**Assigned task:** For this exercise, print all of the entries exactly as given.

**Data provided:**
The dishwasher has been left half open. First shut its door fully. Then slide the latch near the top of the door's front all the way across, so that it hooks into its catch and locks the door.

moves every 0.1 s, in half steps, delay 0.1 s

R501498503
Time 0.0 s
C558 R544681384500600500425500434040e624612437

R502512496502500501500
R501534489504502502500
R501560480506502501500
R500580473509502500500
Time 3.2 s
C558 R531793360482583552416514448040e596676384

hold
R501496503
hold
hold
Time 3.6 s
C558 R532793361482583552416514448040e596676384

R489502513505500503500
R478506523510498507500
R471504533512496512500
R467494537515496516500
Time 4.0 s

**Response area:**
The dishwasher has been left half open. First shut its door fully. Then slide the latch near the top of the door's front all the way across, so that it hooks into its catch and locks the door.

moves every 0.1 s, in half steps, delay 0.1 s

R501498503
Time 0.0 s
C558 R544681384500600500425500434040e624612437

R502512496502500501500
R501534489504502502500
R501560480506502501500
R500580473509502500500
Time 3.2 s
C558 R531793360482583552416514448040e596676384

hold
R501496503
hold
hold
Time 3.6 s
C558 R532793361482583552416514448040e596676384

R489502513505500503500
R478506523510498507500
R471504533512496512500
R467494537515496516500
Time 4.0 s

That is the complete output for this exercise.